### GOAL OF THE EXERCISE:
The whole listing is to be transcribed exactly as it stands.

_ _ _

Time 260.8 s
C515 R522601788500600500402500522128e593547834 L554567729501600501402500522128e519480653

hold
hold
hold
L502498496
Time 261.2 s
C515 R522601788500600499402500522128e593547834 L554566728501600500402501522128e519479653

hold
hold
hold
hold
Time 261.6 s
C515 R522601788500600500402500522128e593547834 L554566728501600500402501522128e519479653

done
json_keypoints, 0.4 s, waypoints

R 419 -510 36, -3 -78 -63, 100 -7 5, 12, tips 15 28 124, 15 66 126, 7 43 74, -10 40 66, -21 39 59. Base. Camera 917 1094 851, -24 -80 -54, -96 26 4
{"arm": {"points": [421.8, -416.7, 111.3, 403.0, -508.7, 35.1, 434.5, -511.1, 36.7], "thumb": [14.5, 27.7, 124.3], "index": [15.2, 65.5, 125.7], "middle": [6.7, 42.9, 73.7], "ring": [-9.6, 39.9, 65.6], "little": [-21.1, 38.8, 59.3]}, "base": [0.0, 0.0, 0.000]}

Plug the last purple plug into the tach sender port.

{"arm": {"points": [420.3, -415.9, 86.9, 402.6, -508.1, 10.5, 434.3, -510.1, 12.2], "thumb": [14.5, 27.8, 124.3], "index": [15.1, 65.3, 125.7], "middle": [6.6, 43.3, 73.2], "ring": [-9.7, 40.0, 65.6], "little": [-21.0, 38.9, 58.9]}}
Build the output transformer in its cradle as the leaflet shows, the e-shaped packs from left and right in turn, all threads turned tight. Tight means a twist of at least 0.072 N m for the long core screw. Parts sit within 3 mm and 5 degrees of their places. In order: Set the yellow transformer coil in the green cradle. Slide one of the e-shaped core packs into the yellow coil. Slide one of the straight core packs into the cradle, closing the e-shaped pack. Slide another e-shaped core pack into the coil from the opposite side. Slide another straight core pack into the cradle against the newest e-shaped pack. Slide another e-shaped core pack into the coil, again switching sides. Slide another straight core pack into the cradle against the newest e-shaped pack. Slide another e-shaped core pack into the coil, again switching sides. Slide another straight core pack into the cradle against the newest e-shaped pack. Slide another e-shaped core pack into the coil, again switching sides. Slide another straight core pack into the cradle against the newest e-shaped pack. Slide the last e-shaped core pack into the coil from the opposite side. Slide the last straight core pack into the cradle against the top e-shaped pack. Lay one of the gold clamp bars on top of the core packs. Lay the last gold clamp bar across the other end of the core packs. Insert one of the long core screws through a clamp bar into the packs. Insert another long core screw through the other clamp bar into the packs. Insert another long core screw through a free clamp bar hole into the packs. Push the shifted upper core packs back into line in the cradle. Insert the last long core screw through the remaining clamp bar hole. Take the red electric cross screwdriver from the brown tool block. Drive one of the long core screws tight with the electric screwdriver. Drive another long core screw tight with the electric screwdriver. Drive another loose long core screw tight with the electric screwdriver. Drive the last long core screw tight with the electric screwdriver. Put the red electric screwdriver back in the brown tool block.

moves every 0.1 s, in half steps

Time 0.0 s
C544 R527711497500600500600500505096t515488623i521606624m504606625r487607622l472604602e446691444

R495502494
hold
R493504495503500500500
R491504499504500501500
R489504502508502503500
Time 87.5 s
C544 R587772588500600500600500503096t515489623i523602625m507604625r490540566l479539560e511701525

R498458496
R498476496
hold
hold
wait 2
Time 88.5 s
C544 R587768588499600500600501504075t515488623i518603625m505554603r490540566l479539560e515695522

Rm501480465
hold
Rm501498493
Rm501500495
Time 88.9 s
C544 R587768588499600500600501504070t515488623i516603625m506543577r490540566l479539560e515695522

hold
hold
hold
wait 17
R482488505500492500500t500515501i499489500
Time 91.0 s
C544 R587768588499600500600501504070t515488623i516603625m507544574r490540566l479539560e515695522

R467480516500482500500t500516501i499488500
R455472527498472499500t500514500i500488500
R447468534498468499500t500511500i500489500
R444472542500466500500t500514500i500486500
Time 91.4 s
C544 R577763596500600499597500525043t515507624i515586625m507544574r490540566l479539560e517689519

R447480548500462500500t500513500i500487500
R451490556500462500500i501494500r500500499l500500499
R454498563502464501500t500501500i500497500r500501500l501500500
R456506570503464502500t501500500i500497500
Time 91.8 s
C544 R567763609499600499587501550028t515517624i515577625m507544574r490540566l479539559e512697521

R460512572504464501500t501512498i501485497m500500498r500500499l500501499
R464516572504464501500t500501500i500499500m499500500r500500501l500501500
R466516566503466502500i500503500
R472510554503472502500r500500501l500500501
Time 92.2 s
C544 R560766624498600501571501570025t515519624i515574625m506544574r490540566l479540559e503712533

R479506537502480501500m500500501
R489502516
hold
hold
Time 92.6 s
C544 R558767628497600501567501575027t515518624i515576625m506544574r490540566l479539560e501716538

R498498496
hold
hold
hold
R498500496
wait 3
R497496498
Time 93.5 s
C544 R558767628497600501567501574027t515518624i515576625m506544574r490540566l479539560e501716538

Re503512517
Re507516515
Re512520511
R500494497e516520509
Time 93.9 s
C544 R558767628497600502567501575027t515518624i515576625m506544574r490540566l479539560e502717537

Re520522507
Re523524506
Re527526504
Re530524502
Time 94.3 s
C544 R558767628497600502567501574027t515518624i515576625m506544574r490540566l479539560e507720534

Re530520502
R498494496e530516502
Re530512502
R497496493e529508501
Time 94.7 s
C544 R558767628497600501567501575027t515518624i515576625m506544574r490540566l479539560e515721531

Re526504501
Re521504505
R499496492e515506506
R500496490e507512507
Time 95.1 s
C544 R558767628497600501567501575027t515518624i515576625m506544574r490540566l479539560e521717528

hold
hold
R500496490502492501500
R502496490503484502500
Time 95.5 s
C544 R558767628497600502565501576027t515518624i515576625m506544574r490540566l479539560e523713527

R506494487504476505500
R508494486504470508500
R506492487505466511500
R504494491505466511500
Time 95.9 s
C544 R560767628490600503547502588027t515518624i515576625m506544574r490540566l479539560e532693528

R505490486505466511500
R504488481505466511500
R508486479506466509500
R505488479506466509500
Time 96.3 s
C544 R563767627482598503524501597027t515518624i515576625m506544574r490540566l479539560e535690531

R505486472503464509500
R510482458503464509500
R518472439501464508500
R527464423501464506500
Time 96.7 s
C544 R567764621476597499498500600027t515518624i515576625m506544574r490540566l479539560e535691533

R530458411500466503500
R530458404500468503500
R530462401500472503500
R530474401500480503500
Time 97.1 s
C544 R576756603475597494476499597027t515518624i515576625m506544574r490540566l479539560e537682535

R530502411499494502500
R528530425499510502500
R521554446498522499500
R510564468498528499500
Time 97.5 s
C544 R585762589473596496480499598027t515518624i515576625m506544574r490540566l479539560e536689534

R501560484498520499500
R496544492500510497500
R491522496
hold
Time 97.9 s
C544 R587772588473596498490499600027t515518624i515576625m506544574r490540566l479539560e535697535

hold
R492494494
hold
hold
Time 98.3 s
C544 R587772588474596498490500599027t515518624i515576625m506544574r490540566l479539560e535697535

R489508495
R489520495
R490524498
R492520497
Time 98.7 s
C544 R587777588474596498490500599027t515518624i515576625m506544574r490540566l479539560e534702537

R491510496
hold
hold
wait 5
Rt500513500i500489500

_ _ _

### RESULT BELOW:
Time 260.8 s
C515 R522601788500600500402500522128e593547834 L554567729501600501402500522128e519480653

hold
hold
hold
L502498496
Time 261.2 s
C515 R522601788500600499402500522128e593547834 L554566728501600500402501522128e519479653

hold
hold
hold
hold
Time 261.6 s
C515 R522601788500600500402500522128e593547834 L554566728501600500402501522128e519479653

done
json_keypoints, 0.4 s, waypoints

R 419 -510 36, -3 -78 -63, 100 -7 5, 12, tips 15 28 124, 15 66 126, 7 43 74, -10 40 66, -21 39 59. Base. Camera 917 1094 851, -24 -80 -54, -96 26 4
{"arm": {"points": [421.8, -416.7, 111.3, 403.0, -508.7, 35.1, 434.5, -511.1, 36.7], "thumb": [14.5, 27.7, 124.3], "index": [15.2, 65.5, 125.7], "middle": [6.7, 42.9, 73.7], "ring": [-9.6, 39.9, 65.6], "little": [-21.1, 38.8, 59.3]}, "base": [0.0, 0.0, 0.000]}

Plug the last purple plug into the tach sender port.

{"arm": {"points": [420.3, -415.9, 86.9, 402.6, -508.1, 10.5, 434.3, -510.1, 12.2], "thumb": [14.5, 27.8, 124.3], "index": [15.1, 65.3, 125.7], "middle": [6.6, 43.3, 73.2], "ring": [-9.7, 40.0, 65.6], "little": [-21.0, 38.9, 58.9]}}
Build the output transformer in its cradle as the leaflet shows, the e-shaped packs from left and right in turn, all threads turned tight. Tight means a twist of at least 0.072 N m for the long core screw. Parts sit within 3 mm and 5 degrees of their places. In order: Set the yellow transformer coil in the green cradle. Slide one of the e-shaped core packs into the yellow coil. Slide one of the straight core packs into the cradle, closing the e-shaped pack. Slide another e-shaped core pack into the coil from the opposite side. Slide another straight core pack into the cradle against the newest e-shaped pack. Slide another e-shaped core pack into the coil, again switching sides. Slide another straight core pack into the cradle against the newest e-shaped pack. Slide another e-shaped core pack into the coil, again switching sides. Slide another straight core pack into the cradle against the newest e-shaped pack. Slide another e-shaped core pack into the coil, again switching sides. Slide another straight core pack into the cradle against the newest e-shaped pack. Slide the last e-shaped core pack into the coil from the opposite side. Slide the last straight core pack into the cradle against the top e-shaped pack. Lay one of the gold clamp bars on top of the core packs. Lay the last gold clamp bar across the other end of the core packs. Insert one of the long core screws through a clamp bar into the packs. Insert another long core screw through the other clamp bar into the packs. Insert another long core screw through a free clamp bar hole into the packs. Push the shifted upper core packs back into line in the cradle. Insert the last long core screw through the remaining clamp bar hole. Take the red electric cross screwdriver from the brown tool block. Drive one of the long core screws tight with the electric screwdriver. Drive another long core screw tight with the electric screwdriver. Drive another loose long core screw tight with the electric screwdriver. Drive the last long core screw tight with the electric screwdriver. Put the red electric screwdriver back in the brown tool block.

moves every 0.1 s, in half steps

Time 0.0 s
C544 R527711497500600500600500505096t515488623i521606624m504606625r487607622l472604602e446691444

R495502494
hold
R493504495503500500500
R491504499504500501500
R489504502508502503500
Time 87.5 s
C544 R587772588500600500600500503096t515489623i523602625m507604625r490540566l479539560e511701525

R498458496
R498476496
hold
hold
wait 2
Time 88.5 s
C544 R587768588499600500600501504075t515488623i518603625m505554603r490540566l479539560e515695522

Rm501480465
hold
Rm501498493
Rm501500495
Time 88.9 s
C544 R587768588499600500600501504070t515488623i516603625m506543577r490540566l479539560e515695522

hold
hold
hold
wait 17
R482488505500492500500t500515501i499489500
Time 91.0 s
C544 R587768588499600500600501504070t515488623i516603625m507544574r490540566l479539560e515695522

R467480516500482500500t500516501i499488500
R455472527498472499500t500514500i500488500
R447468534498468499500t500511500i500489500
R444472542500466500500t500514500i500486500
Time 91.4 s
C544 R577763596500600499597500525043t515507624i515586625m507544574r490540566l479539560e517689519

R447480548500462500500t500513500i500487500
R451490556500462500500i501494500r500500499l500500499
R454498563502464501500t500501500i500497500r500501500l501500500
R456506570503464502500t501500500i500497500
Time 91.8 s
C544 R567763609499600499587501550028t515517624i515577625m507544574r490540566l479539559e512697521

R460512572504464501500t501512498i501485497m500500498r500500499l500501499
R464516572504464501500t500501500i500499500m499500500r500500501l500501500
R466516566503466502500i500503500
R472510554503472502500r500500501l500500501
Time 92.2 s
C544 R560766624498600501571501570025t515519624i515574625m506544574r490540566l479540559e503712533

R479506537502480501500m500500501
R489502516
hold
hold
Time 92.6 s
C544 R558767628497600501567501575027t515518624i515576625m506544574r490540566l479539560e501716538

R498498496
hold
hold
hold
R498500496
wait 3
R497496498
Time 93.5 s
C544 R558767628497600501567501574027t515518624i515576625m506544574r490540566l479539560e501716538

Re503512517
Re507516515
Re512520511
R500494497e516520509
Time 93.9 s
C544 R558767628497600502567501575027t515518624i515576625m506544574r490540566l479539560e502717537

Re520522507
Re523524506
Re527526504
Re530524502
Time 94.3 s
C544 R558767628497600502567501574027t515518624i515576625m506544574r490540566l479539560e507720534

Re530520502
R498494496e530516502
Re530512502
R497496493e529508501
Time 94.7 s
C544 R558767628497600501567501575027t515518624i515576625m506544574r490540566l479539560e515721531

Re526504501
Re521504505
R499496492e515506506
R500496490e507512507
Time 95.1 s
C544 R558767628497600501567501575027t515518624i515576625m506544574r490540566l479539560e521717528

hold
hold
R500496490502492501500
R502496490503484502500
Time 95.5 s
C544 R558767628497600502565501576027t515518624i515576625m506544574r490540566l479539560e523713527

R506494487504476505500
R508494486504470508500
R506492487505466511500
R504494491505466511500
Time 95.9 s
C544 R560767628490600503547502588027t515518624i515576625m506544574r490540566l479539560e532693528

R505490486505466511500
R504488481505466511500
R508486479506466509500
R505488479506466509500
Time 96.3 s
C544 R563767627482598503524501597027t515518624i515576625m506544574r490540566l479539560e535690531

R505486472503464509500
R510482458503464509500
R518472439501464508500
R527464423501464506500
Time 96.7 s
C544 R567764621476597499498500600027t515518624i515576625m506544574r490540566l479539560e535691533

R530458411500466503500
R530458404500468503500
R530462401500472503500
R530474401500480503500
Time 97.1 s
C544 R576756603475597494476499597027t515518624i515576625m506544574r490540566l479539560e537682535

R530502411499494502500
R528530425499510502500
R521554446498522499500
R510564468498528499500
Time 97.5 s
C544 R585762589473596496480499598027t515518624i515576625m506544574r490540566l479539560e536689534

R501560484498520499500
R496544492500510497500
R491522496
hold
Time 97.9 s
C544 R587772588473596498490499600027t515518624i515576625m506544574r490540566l479539560e535697535

hold
R492494494
hold
hold
Time 98.3 s
C544 R587772588474596498490500599027t515518624i515576625m506544574r490540566l479539560e535697535

R489508495
R489520495
R490524498
R492520497
Time 98.7 s
C544 R587777588474596498490500599027t515518624i515576625m506544574r490540566l479539560e534702537

R491510496
hold
hold
wait 5
Rt500513500i500489500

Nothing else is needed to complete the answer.